作者:Salles Thiago*; Rocha Leonardo; Goncalves Marcos Andre; Almeida Jussara M; Mourao Fernando; Meira Wagner Jr; Viegas Felipe
来源:Journal of the Association for Information Science and Technology, 2016, 67(7): 1639-1667.
DOI:10.1002/asi.23452

摘要

Automatic text classification (TC) continues to be a relevant research topic and several TC algorithms have been proposed. However, the majority of TC algorithms assume that the underlying data distribution does not change over time. In this work, we are concerned with the challenges imposed by the temporal dynamics observed in textual data sets. We provide evidence of the existence of temporal effects in three textual data sets, reflected by variations observed over time in the class distribution, in the pairwise class similarities, and in the relationships between terms and classes.

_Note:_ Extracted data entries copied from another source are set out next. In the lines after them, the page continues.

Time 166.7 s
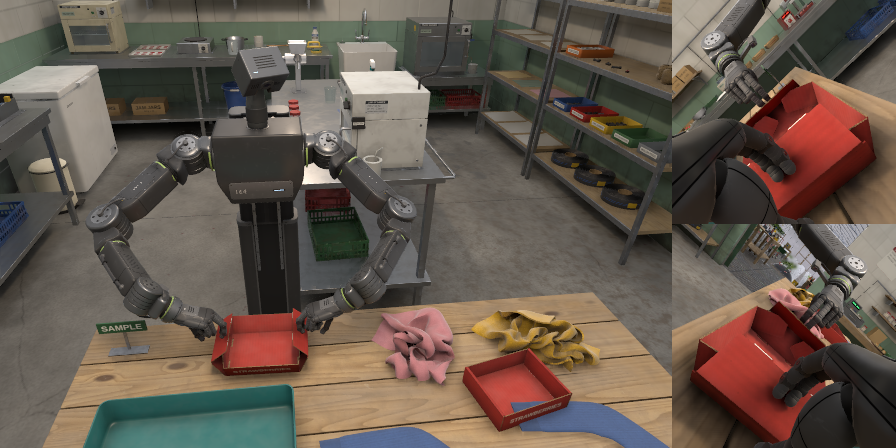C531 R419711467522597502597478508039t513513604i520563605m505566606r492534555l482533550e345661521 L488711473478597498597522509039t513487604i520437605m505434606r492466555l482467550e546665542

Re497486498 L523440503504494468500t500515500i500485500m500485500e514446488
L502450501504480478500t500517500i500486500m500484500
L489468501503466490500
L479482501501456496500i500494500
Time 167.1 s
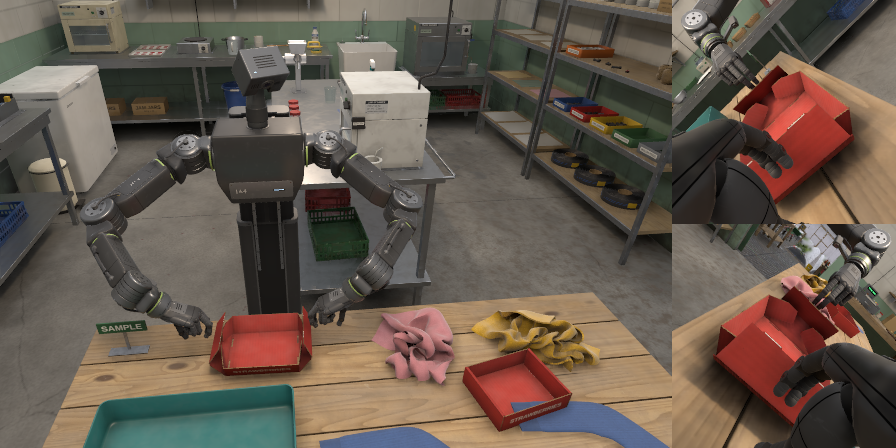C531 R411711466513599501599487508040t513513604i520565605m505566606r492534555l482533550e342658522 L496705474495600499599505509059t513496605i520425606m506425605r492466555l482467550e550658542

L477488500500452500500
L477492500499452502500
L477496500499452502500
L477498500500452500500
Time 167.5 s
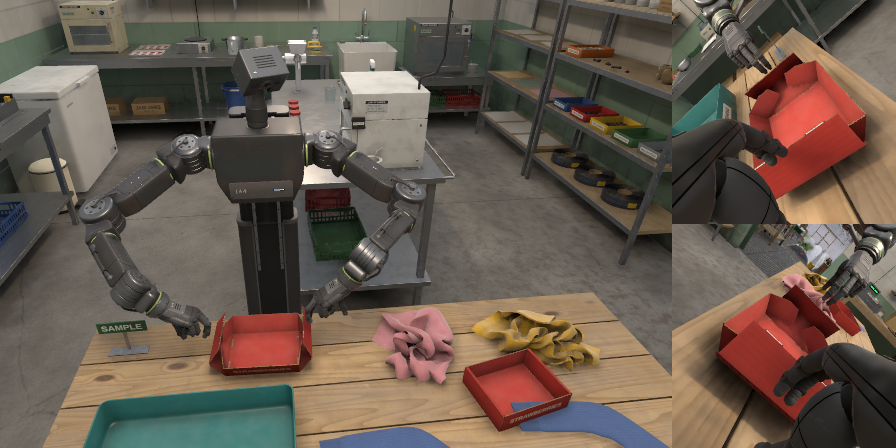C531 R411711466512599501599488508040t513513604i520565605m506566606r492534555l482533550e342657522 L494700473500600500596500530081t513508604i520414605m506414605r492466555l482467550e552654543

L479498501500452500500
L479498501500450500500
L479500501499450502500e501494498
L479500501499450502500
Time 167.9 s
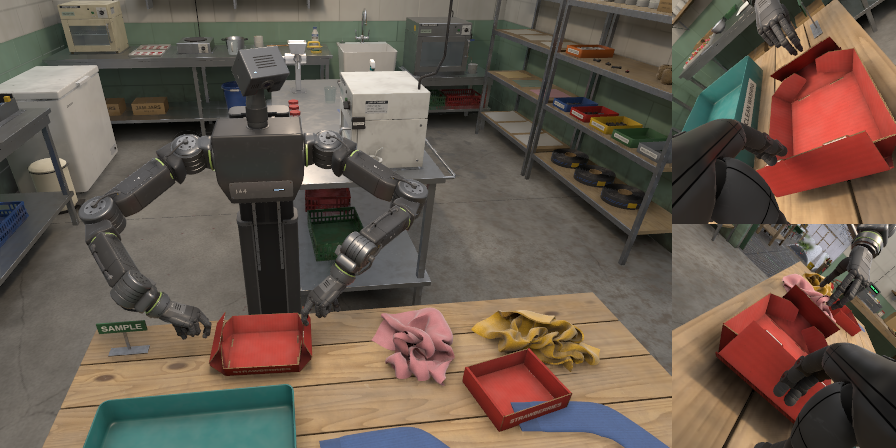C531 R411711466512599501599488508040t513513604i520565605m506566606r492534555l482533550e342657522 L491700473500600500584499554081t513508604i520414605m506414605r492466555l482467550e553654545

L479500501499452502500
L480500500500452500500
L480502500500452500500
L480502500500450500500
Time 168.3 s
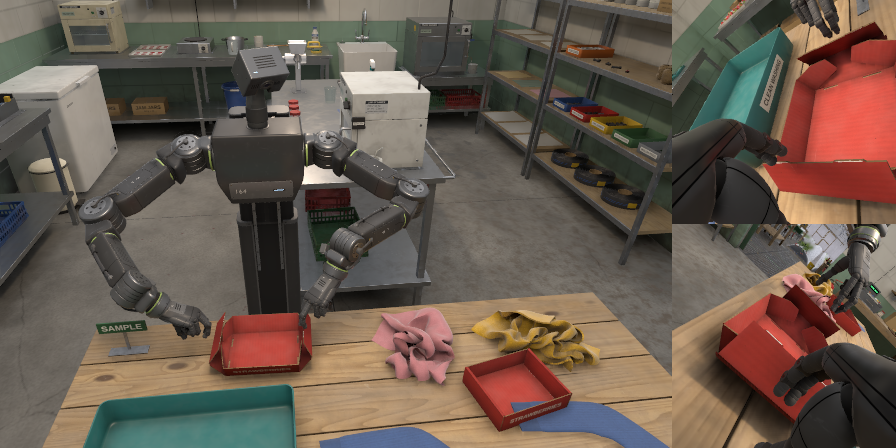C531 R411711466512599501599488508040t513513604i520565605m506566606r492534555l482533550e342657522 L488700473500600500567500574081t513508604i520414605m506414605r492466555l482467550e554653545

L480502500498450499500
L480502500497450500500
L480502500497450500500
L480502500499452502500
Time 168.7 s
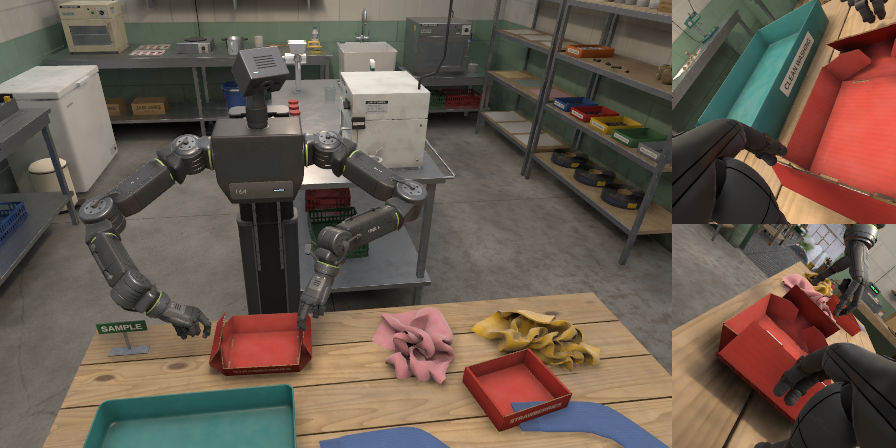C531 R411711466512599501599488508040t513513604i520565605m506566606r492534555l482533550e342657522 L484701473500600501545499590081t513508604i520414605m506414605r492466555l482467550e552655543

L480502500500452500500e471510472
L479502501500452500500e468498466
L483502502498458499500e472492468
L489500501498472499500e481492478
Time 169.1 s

We then quantify, using a series of full factorial design experiments, the impact of these effects on four well-known TC algorithms. We show that these temporal effects affect each analyzed data set differently and that they restrict the performance of each considered TC algorithm to different extents. The reported quantitative analyses, which are the original contributions of this article, provide valuable new insights to better understand the behavior of TC algorithms when faced with nonstatic (temporal) data distributions and highlight important requirements for the proposal of more accurate classification models.

  • 出版日期2016-7